- Film poster
- Genre: Drama
- Based on: The Child in Time by Ian McEwan
- Written by: Stephen Butchard
- Directed by: Julian Farino
- Starring: Benedict Cumberbatch; Kelly Macdonald; Stephen Campbell Moore; Saskia Reeves;
- Composer: Adrian Johnston
- Country of origin: United Kingdom
- Original language: English

Production
- Executive producers: Helen Gregory; Benedict Cumberbatch; Adam Ackland; David Boulter; Lucy Richer; Rebecca Eaton; Stephen Butchard;
- Producer: Grainne Marmion
- Cinematography: David Odd
- Editor: Kristina Hetherington
- Running time: 90 minutes
- Production companies: SunnyMarch TV; Pinewood Television;

Original release
- Network: BBC One
- Release: 24 September 2017

= The Child in Time (film) =

2017 British television film

The Child in Time is a British television film directed by Julian Farino, adaptation of the 1987 novel of the same name by Ian McEwan. The film premiered on BBC One on Sunday 24 September 2017 and stars Benedict Cumberbatch.

==Cast and characters==
- Benedict Cumberbatch as Stephen Lewis, a successful children's book author whose daughter goes missing.
- Kelly Macdonald as Julie, Lewis' estranged wife
- Stephen Campbell Moore as Charles, Lewis' best friend
- Saskia Reeves as Thelma, Charles's wife
- John Hopkins as Home Secretary
- Beatrice White as Kate Lewis

==Production==
The film was announced on 15 February 2017, as the first commission for Pinewood Television and SunnyMarch TV for BBC One, with Benedict Cumberbatch cast as Stephen Lewis.
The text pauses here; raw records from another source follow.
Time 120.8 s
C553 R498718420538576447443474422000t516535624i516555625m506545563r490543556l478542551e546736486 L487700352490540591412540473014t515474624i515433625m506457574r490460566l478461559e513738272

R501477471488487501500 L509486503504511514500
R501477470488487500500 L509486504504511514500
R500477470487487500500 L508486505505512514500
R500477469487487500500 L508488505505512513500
Kelly Macdonald, Stephen Campbell Moore and Saskia Reeves joined the cast in April 2017. Filming started in April 2017 in London.

==Locations==
Film locations in London included a Co-op supermarket in Crouch End, Hornsey Town Hall and the National Theatre in Lambeth. Other locations include Shingle Street, a hamlet on the Suffolk coast. The family was depicted as living in Maida Vale and several exterior scenes were filmed around Elgin Avenue.

==Reception==
===Critical response===
On review aggregator Rotten Tomatoes, the film holds an approval rating of 81% based on 21 reviews, and an average rating of 7.2/10. The website's critical consensus reads, "The Child in Time skillfully resists melodrama, trusting the finer details of its story -- and the actors bringing them to life -- to land with a slow-building, devastating impact." On Metacritic, the film has a weighted average score of 83 out of 100, based on 5 critics, indicating "universal acclaim".